Tony Bennett’s “City by the Bay” never fails to surprise.
Last Thursday, San Francisco named D’Arcy Drollinger, a club owner and drag performer, as its first “Drag Laureate.” According to the city, Drollinger “will serve as an ambassador for San Francisco’s LGBTQ+, arts, nightlife, and entertainment communities.”
The appointment is for 18 months and comes with a taxpayer-funded stipend of $55,000. Drollinger is a male who uses female pronouns when he dresses in drag. He’s now claiming that he will be in drag “pretty much 24/7 for the next 18 months.”
San Francisco Mayor London Breed claimed that the new position of “Drag Laureate” will show the world exactly what San Francisco represents as a city.
“San Francisco’s commitment to inclusivity and the arts are the foundation for who we are as a city,” Breed said when the program was announced last year. “Drag artists have helped pave the way for LGBTQ rights and representation across our city, and we must invest in programs that continue their legacies and create opportunities for the next generation of drag performers to thrive. I want to thank the drag community, Human Rights Commission, and Public Library for their work, and I look forward to crowning San Francisco’s first ever Drag Laureate.”
For his part, Drollinger hopes to add some “sparkle” to the city.
“My goals are to make San Francisco sparkle. I think drag performers bring a lot of sparkle and humor and glamor and silliness to the world. I think that is part of why drag is so successful,” Drollinger opined.
Drollinger was named the new “Drag Laureate” just in time for “Pride Month,” which the LGBT community celebrates in June of each year. The 18-month term assures that Drollinger will be around for “Pride Month” in 2024 as well.

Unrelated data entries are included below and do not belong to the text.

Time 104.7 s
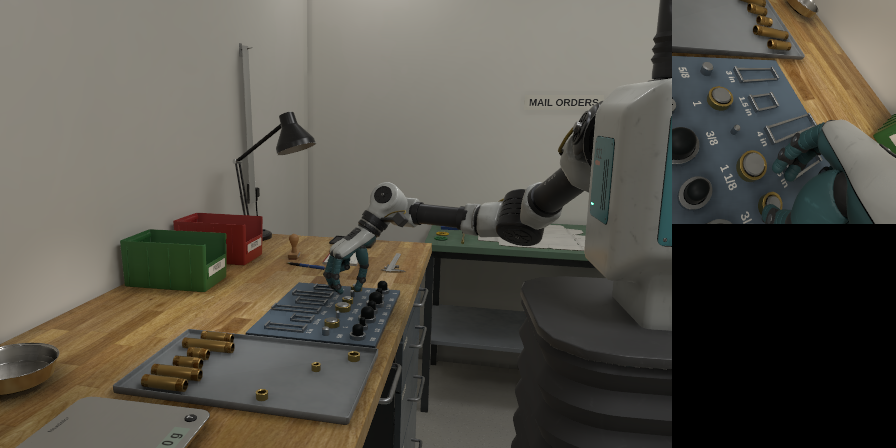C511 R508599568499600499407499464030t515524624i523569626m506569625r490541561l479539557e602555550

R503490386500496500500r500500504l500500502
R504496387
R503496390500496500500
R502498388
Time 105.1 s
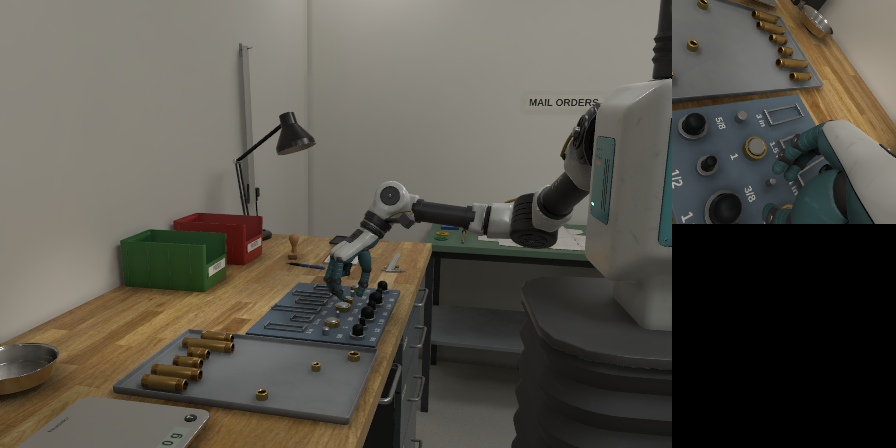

City leaders claim that drag is a huge part of the city’s cultural heritage.
“Drag is central to San Francisco’s rich history of self-expression, counterculture, and queer activism,” Supervisor Matt Dorsey said when the program was announced. “Though drag is a now celebrated mainstream art form, we can’t lose sight of our iconic queens who for decades contributed so much to our city’s cultural vibrancy even when it was unsafe to do so. Today, we’re committing to uplifting our next generation of drag queens, ensuring they continue to live and work in the City they call home, and inspiring others to live authentically and proudly.”
Dorsey casually mentions the “next generation of drag queens,” although LGBT advocates claim that grooming does not occur in gay culture.
Does it really matter that drag queens want to read to children in libraries and perform in front of children? Why can’t we just be tolerant, after all? Who is really being hurt?
Consider the opinion of Andrew Sullivan — a cultural commentator and a gay man.
At its core, critical queer theorists believe that “there is no such thing as human nature.” Thus, “everything is socially constructed, even the body,” Sullivan explains.
Starting with our youngest, the LGBT movement’s ultimate goal is to “liberate humankind from the prison of gender,” Sullivan notes.
“If they could get into kids’ minds, bodies, and souls from the very beginning of their lives, they could abolish the sex binary from the ground up. And so they got a pliant, woke educational establishment to re-program children from the very start, telling toddlers that every single one of them could be living in the wrong body, before they could even spell,” Sullivan has written.
The LGBT and transgender movements wish to supplant objective reality with subjective fantasy — then call you a bigot when you object.
And that’s where a government created position of “Drag Laureate” comes in. When a government sponsored “Drag Laureate” appears, parents who object can be easily dismissed as intolerant jerks. After all, Drollinger is a government-appointed “laureate” who wants nothing more than to make the city “sparkle.” What type of monster could object to such a thing?
As the new “Drag Laureate,” Drollinger can be expected to show up at events where there are children. Young kids will see a man dressed as a woman who says funny things and is applauded — maybe even loved — for his behavior and choice of attire.
“Maybe people will love me if I do that,” an impressionable child might think to himself.